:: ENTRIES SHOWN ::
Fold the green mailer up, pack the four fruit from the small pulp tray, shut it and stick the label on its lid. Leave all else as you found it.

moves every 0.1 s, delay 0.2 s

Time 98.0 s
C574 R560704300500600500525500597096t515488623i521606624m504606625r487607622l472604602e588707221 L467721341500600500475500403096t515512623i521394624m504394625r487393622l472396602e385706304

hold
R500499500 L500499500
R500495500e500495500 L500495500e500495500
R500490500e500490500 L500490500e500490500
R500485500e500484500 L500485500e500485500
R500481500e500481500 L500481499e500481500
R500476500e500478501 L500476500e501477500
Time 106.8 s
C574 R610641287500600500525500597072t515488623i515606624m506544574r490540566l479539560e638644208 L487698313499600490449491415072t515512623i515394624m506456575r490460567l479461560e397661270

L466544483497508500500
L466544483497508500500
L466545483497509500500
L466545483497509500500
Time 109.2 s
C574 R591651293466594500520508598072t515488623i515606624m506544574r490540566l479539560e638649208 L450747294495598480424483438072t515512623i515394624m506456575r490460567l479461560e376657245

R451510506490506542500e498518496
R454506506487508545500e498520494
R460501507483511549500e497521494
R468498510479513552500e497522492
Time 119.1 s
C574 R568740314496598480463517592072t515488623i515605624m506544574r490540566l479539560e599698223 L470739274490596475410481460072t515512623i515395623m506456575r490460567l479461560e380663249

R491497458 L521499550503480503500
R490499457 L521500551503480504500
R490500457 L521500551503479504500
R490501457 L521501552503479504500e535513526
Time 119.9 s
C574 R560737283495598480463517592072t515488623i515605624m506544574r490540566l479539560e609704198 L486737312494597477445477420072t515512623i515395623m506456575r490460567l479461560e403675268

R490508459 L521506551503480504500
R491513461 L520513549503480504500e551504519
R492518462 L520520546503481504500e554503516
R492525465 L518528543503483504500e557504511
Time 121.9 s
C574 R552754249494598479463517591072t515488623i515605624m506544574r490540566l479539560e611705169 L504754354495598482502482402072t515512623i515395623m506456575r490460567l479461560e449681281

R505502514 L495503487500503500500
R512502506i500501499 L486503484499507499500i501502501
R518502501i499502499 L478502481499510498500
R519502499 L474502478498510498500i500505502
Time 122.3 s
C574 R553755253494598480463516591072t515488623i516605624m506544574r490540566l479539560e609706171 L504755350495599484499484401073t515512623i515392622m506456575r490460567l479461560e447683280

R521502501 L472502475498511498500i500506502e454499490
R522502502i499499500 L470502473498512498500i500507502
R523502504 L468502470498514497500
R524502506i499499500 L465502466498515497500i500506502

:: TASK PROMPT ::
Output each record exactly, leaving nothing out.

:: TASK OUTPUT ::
Fold the green mailer up, pack the four fruit from the small pulp tray, shut it and stick the label on its lid. Leave all else as you found it.

moves every 0.1 s, delay 0.2 s

Time 98.0 s
C574 R560704300500600500525500597096t515488623i521606624m504606625r487607622l472604602e588707221 L467721341500600500475500403096t515512623i521394624m504394625r487393622l472396602e385706304

hold
R500499500 L500499500
R500495500e500495500 L500495500e500495500
R500490500e500490500 L500490500e500490500
R500485500e500484500 L500485500e500485500
R500481500e500481500 L500481499e500481500
R500476500e500478501 L500476500e501477500
Time 106.8 s
C574 R610641287500600500525500597072t515488623i515606624m506544574r490540566l479539560e638644208 L487698313499600490449491415072t515512623i515394624m506456575r490460567l479461560e397661270

L466544483497508500500
L466544483497508500500
L466545483497509500500
L466545483497509500500
Time 109.2 s
C574 R591651293466594500520508598072t515488623i515606624m506544574r490540566l479539560e638649208 L450747294495598480424483438072t515512623i515394624m506456575r490460567l479461560e376657245

R451510506490506542500e498518496
R454506506487508545500e498520494
R460501507483511549500e497521494
R468498510479513552500e497522492
Time 119.1 s
C574 R568740314496598480463517592072t515488623i515605624m506544574r490540566l479539560e599698223 L470739274490596475410481460072t515512623i515395623m506456575r490460567l479461560e380663249

R491497458 L521499550503480503500
R490499457 L521500551503480504500
R490500457 L521500551503479504500
R490501457 L521501552503479504500e535513526
Time 119.9 s
C574 R560737283495598480463517592072t515488623i515605624m506544574r490540566l479539560e609704198 L486737312494597477445477420072t515512623i515395623m506456575r490460567l479461560e403675268

R490508459 L521506551503480504500
R491513461 L520513549503480504500e551504519
R492518462 L520520546503481504500e554503516
R492525465 L518528543503483504500e557504511
Time 121.9 s
C574 R552754249494598479463517591072t515488623i515605624m506544574r490540566l479539560e611705169 L504754354495598482502482402072t515512623i515395623m506456575r490460567l479461560e449681281

R505502514 L495503487500503500500
R512502506i500501499 L486503484499507499500i501502501
R518502501i499502499 L478502481499510498500
R519502499 L474502478498510498500i500505502
Time 122.3 s
C574 R553755253494598480463516591072t515488623i516605624m506544574r490540566l479539560e609706171 L504755350495599484499484401073t515512623i515392622m506456575r490460567l479461560e447683280

R521502501 L472502475498511498500i500506502e454499490
R522502502i499499500 L470502473498512498500i500507502
R523502504 L468502470498514497500
R524502506i499499500 L465502466498515497500i500506502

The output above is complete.